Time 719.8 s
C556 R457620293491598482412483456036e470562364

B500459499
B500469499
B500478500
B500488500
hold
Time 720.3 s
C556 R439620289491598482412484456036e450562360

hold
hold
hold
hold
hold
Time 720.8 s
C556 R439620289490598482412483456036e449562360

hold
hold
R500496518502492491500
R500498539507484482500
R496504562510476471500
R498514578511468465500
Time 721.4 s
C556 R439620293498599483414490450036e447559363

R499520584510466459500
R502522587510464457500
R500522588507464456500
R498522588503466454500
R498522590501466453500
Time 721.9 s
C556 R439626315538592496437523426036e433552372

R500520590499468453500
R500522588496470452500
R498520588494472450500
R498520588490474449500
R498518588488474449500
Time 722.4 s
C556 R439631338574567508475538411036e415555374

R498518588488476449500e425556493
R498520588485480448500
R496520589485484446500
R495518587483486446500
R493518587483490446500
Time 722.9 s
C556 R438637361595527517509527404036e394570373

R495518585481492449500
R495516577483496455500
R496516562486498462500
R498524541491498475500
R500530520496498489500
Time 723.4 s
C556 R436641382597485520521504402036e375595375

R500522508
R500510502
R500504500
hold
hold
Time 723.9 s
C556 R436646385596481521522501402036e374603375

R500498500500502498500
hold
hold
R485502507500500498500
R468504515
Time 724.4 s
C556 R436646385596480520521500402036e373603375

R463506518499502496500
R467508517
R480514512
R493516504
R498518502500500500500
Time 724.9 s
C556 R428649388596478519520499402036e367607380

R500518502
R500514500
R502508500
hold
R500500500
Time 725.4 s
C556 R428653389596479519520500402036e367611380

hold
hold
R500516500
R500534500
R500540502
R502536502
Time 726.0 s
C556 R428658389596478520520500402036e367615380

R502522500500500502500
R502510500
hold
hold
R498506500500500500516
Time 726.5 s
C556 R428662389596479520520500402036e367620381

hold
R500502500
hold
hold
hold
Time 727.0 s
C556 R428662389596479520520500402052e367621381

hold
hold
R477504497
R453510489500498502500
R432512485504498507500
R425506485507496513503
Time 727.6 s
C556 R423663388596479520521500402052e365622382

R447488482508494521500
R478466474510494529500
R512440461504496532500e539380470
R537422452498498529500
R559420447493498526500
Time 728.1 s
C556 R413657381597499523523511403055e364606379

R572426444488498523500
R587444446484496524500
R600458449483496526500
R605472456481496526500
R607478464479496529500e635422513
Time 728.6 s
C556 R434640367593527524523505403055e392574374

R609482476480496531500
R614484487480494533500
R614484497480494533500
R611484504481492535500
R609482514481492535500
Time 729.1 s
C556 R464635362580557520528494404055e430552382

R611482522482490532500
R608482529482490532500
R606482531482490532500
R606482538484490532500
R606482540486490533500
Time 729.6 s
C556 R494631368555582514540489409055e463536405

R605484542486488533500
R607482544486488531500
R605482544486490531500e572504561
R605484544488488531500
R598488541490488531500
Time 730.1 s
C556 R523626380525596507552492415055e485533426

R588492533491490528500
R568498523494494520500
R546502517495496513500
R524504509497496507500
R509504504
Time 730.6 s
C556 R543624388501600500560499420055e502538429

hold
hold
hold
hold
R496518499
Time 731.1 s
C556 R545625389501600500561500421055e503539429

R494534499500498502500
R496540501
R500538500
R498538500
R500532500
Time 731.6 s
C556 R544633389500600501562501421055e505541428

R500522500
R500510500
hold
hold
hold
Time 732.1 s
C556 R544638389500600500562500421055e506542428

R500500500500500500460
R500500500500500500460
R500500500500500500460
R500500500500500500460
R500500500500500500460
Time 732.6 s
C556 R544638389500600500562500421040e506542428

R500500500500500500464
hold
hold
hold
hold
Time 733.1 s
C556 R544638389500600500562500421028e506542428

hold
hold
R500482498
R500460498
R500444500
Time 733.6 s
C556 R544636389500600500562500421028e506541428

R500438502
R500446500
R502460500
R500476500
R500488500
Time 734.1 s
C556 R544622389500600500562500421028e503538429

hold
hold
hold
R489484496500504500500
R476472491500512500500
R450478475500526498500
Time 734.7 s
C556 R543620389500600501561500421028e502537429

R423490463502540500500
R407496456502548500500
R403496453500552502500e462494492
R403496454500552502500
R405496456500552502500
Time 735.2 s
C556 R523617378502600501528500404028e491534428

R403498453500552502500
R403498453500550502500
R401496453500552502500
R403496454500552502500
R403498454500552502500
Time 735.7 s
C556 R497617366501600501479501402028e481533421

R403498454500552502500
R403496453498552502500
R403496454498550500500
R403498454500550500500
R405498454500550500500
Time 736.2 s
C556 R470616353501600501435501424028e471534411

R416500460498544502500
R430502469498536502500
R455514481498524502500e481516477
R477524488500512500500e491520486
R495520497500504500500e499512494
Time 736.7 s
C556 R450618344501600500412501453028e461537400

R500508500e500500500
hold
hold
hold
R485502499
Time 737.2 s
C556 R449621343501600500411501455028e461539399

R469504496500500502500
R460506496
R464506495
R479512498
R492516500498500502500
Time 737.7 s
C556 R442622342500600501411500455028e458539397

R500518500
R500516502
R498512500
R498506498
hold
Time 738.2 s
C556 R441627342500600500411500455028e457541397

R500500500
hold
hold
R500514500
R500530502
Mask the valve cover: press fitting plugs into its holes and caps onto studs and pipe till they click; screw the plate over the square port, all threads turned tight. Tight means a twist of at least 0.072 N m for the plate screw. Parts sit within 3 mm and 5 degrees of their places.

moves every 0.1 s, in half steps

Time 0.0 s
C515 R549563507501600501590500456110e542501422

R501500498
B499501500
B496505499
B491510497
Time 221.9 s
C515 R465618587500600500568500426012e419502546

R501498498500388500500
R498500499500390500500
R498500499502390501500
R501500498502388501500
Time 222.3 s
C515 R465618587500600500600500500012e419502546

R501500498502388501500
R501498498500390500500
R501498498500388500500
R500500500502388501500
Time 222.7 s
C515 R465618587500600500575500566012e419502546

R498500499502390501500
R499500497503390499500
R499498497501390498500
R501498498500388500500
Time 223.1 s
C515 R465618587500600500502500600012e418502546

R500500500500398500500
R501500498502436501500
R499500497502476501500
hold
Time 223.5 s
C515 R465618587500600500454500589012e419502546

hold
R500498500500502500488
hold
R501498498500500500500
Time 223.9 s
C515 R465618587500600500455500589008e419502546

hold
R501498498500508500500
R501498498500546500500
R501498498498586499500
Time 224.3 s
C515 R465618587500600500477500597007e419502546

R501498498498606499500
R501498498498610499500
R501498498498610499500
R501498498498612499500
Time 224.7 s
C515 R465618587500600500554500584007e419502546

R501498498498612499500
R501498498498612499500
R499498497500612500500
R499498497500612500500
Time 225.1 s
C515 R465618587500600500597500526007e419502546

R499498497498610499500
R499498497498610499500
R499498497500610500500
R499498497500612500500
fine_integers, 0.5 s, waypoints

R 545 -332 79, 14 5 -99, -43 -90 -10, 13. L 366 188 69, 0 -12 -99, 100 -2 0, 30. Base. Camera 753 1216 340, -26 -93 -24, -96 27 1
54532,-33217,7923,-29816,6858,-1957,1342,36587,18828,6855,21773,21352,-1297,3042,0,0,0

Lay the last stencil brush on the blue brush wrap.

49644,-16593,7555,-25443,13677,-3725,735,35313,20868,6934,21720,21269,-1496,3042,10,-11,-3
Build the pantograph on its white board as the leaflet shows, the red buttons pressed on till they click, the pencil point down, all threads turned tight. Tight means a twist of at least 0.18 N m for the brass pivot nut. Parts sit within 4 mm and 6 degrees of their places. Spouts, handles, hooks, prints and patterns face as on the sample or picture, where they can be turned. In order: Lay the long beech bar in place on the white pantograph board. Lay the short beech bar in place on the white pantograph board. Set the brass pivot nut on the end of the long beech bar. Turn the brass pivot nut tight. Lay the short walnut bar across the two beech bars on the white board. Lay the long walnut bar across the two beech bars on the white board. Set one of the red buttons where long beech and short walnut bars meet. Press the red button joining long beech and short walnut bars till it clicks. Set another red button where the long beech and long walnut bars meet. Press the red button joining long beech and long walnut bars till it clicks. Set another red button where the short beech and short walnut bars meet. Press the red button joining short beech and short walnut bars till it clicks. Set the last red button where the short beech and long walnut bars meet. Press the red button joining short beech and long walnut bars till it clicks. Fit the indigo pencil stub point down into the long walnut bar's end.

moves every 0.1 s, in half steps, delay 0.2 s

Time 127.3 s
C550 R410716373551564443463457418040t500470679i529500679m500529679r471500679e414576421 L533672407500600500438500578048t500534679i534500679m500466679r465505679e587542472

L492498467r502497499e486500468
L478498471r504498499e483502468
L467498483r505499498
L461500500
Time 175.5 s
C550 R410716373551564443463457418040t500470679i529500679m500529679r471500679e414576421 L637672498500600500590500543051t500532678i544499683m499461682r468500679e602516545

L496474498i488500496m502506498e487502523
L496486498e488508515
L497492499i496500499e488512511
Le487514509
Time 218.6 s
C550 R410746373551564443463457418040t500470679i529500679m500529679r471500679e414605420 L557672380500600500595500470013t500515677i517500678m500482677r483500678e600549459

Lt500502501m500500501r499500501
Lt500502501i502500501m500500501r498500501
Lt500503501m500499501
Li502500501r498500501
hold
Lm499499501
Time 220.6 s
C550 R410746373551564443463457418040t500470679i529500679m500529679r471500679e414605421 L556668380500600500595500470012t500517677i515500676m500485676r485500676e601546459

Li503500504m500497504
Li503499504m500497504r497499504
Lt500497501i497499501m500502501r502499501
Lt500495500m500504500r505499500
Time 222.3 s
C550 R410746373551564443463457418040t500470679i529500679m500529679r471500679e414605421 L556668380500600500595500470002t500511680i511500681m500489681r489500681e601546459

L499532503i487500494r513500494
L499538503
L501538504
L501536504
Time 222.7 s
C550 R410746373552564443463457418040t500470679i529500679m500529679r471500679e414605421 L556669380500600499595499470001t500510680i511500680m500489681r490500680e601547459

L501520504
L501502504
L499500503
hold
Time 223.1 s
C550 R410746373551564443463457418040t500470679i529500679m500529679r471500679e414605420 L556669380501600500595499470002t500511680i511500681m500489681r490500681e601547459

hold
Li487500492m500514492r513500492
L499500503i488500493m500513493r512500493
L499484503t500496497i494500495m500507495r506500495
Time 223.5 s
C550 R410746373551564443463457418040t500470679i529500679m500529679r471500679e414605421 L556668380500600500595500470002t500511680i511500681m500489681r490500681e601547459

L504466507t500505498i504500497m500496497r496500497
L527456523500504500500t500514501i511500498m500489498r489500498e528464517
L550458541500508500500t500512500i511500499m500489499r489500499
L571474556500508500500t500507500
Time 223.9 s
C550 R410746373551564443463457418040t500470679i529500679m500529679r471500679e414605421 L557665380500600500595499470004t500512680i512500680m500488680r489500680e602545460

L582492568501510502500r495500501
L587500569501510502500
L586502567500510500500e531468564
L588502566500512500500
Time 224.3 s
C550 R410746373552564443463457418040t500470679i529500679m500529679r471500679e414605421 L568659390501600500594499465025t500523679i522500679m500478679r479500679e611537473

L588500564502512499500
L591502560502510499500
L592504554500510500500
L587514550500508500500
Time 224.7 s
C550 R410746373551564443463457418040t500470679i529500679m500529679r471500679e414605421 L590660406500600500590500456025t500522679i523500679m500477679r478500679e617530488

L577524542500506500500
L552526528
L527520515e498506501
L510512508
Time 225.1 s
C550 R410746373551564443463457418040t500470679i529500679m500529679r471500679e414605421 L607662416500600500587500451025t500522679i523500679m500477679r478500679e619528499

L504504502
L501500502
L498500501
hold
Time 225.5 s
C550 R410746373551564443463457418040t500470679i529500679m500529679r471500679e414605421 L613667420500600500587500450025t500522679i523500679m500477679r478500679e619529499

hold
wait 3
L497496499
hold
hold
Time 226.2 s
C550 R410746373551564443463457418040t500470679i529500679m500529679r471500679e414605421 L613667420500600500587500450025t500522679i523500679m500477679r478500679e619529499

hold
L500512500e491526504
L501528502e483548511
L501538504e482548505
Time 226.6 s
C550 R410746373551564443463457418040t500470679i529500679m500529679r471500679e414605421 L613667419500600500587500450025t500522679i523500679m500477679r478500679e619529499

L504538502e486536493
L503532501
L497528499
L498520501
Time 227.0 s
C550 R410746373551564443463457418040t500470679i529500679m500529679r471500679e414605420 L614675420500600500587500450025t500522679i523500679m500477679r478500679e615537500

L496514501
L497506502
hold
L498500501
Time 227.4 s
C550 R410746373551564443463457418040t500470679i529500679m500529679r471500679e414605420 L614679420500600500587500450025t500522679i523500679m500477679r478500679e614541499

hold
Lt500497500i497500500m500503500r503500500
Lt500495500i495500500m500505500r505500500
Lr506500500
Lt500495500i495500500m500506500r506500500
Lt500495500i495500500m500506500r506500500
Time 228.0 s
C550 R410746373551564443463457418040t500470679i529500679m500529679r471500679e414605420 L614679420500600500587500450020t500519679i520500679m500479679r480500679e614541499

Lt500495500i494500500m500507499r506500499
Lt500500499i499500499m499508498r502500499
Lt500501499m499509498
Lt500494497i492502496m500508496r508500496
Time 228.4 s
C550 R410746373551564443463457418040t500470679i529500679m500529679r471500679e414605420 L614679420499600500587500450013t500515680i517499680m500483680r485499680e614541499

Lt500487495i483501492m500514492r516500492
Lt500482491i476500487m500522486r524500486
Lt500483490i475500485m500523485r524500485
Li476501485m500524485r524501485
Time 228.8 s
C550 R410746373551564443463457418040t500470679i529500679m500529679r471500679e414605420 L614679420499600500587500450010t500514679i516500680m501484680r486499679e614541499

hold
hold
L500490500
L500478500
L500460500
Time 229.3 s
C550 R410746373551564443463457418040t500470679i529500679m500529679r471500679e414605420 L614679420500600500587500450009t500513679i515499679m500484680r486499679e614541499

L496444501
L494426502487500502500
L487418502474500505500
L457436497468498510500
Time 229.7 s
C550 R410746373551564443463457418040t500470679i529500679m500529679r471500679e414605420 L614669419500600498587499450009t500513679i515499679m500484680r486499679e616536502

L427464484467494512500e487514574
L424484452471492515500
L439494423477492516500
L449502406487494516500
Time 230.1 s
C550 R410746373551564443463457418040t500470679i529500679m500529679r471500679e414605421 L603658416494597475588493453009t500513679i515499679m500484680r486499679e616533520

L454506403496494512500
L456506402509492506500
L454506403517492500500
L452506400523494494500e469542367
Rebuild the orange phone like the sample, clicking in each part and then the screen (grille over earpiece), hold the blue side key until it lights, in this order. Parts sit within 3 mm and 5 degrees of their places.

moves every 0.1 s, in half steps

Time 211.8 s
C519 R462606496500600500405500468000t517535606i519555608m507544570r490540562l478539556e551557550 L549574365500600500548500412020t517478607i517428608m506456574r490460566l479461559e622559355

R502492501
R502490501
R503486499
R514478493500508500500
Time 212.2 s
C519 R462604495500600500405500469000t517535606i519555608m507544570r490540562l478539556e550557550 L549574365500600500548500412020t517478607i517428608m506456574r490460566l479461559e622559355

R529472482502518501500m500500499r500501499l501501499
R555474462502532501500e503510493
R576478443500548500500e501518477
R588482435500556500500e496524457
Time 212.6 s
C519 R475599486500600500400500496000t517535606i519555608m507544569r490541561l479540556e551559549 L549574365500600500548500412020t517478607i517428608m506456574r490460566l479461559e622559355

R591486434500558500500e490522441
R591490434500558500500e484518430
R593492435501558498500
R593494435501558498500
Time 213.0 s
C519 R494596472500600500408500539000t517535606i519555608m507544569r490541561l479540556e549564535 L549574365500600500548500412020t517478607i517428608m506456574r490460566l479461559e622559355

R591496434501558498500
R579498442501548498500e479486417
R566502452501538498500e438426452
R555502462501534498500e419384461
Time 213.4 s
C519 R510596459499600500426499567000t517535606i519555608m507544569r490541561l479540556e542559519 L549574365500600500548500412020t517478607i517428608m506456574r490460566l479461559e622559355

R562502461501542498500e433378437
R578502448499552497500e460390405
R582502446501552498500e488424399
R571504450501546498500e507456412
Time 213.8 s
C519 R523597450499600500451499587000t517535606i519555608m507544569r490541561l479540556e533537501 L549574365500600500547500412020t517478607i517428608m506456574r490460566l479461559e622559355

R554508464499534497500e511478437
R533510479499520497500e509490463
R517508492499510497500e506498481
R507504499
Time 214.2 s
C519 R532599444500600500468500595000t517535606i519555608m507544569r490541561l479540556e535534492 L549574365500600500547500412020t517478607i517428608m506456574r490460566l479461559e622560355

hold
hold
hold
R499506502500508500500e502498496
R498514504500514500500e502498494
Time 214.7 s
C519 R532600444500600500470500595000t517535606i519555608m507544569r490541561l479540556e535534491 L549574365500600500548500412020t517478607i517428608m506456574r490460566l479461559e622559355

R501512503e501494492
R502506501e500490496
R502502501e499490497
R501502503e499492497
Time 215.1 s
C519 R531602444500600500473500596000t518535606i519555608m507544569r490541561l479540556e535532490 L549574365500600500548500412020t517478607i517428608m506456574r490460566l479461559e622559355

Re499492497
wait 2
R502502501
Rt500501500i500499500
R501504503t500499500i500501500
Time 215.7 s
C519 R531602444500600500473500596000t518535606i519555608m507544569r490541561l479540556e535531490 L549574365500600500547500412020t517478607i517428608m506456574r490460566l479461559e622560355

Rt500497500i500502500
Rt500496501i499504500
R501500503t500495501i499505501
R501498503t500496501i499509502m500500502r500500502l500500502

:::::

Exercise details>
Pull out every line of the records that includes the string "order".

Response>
Build the pantograph on its white board as the leaflet shows, the red buttons pressed on till they click, the pencil point down, all threads turned tight. Tight means a twist of at least 0.18 N m for the brass pivot nut. Parts sit within 4 mm and 6 degrees of their places. Spouts, handles, hooks, prints and patterns face as on the sample or picture, where they can be turned. In order: Lay the long beech bar in place on the white pantograph board. Lay the short beech bar in place on the white pantograph board. Set the brass pivot nut on the end of the long beech bar. Turn the brass pivot nut tight. Lay the short walnut bar across the two beech bars on the white board. Lay the long walnut bar across the two beech bars on the white board. Set one of the red buttons where long beech and short walnut bars meet. Press the red button joining long beech and short walnut bars till it clicks. Set another red button where the long beech and long walnut bars meet. Press the red button joining long beech and long walnut bars till it clicks. Set another red button where the short beech and short walnut bars meet. Press the red button joining short beech and short walnut bars till it clicks. Set the last red button where the short beech and long walnut bars meet. Press the red button joining short beech and long walnut bars till it clicks. Fit the indigo pencil stub point down into the long walnut bar's end.
Rebuild the orange phone like the sample, clicking in each part and then the screen (grille over earpiece), hold the blue side key until it lights, in this order. Parts sit within 3 mm and 5 degrees of their places.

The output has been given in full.